A successful adult Webmaster is always aware of the bandwidth his or her site uses and tries to reduce it any way possible to cut down on the amount of money paid to the host. One cause for using more bandwidth than necessary is hot-linking and other forms of bandwidth stealing, often perpetrated by other Webmasters, either evil or ignorant. Using “Rewrite” rules is the most common tip given to adult Webmasters for reducing hot-linking.
Note: Many novice Web users will just say “use .htaccess.” Although, you may use an .htaccess file to contain your rewrite rule, it is not the .htaccess file itself that helps block hot-linking… so that terminology is in error. It is the contents of the .htaccess file (which can be many different things), which in this case is the Rewrite rules, that perform the operation. In this tutorial I will not be referring to .htaccess files in general, as their usage is out of the scope of this article. But, to be short: All the examples in this tutorial can be placed into a file titled ‘.htaccess’ and uploaded to the directory where you want the Rewrite rules to be performed.
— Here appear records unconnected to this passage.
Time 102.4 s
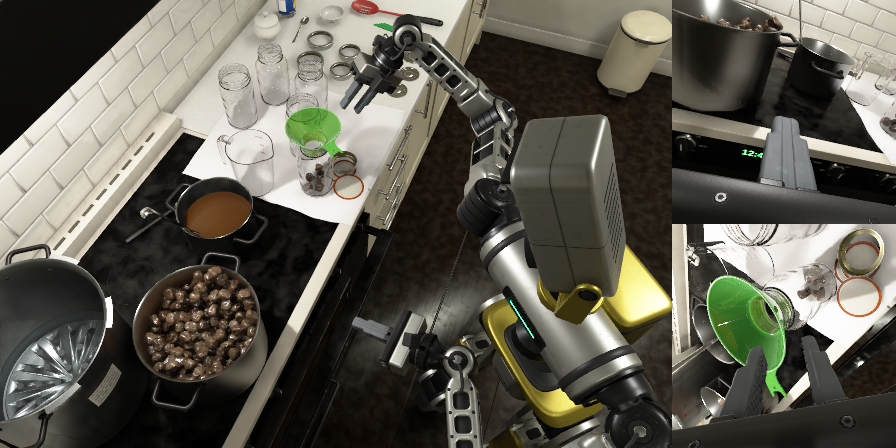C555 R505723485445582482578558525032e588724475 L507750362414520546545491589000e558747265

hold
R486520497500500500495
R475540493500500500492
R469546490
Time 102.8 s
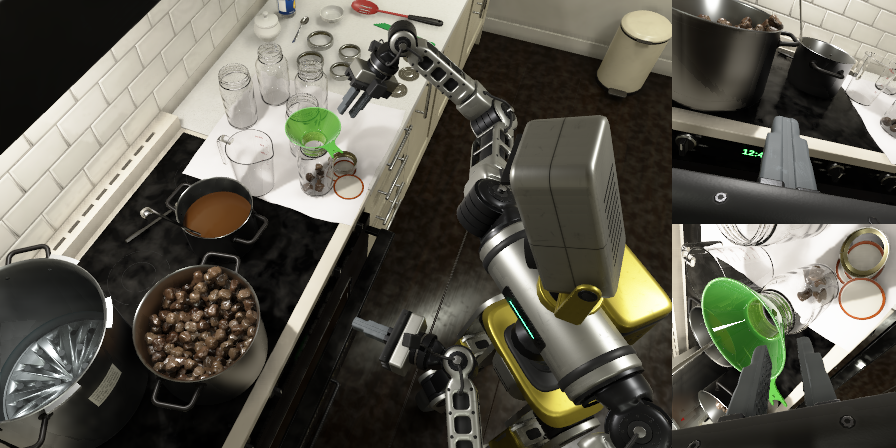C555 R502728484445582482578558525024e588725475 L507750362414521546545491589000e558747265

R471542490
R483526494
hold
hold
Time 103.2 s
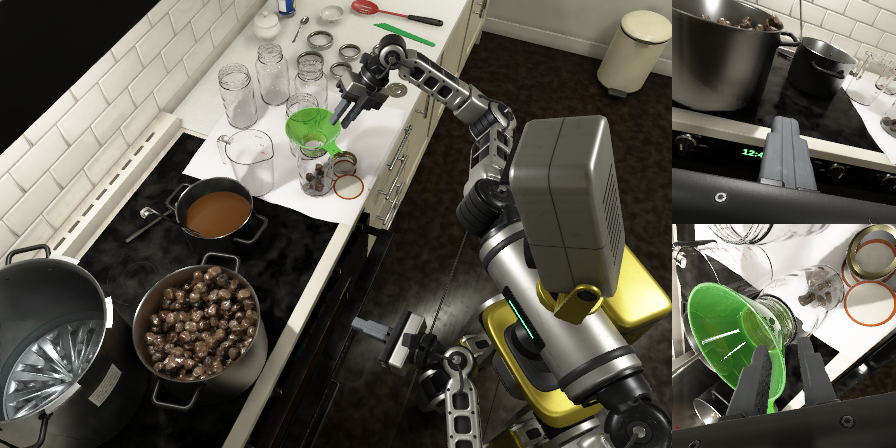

Let’s get right into it. These rewrite statements will block access to your files from any domain but your own. This is useful in situations where you want a certain directory to only be accessed directly by your own site. Note: I’m using this example because the syntax seems to be floating around the adult Webmaster community. It is overly precise and can be simplified, which I will do later.
RewriteEngine on
RewriteCond %{HTTP_REFERER} !^http://www.yourdomain.com.*$ [NC]
RewriteCond %{HTTP_REFERER} !^http://yourdomain.com.*$ [NC]
RewriteRule /* http://www.yourdomain.com/console.html [R,L]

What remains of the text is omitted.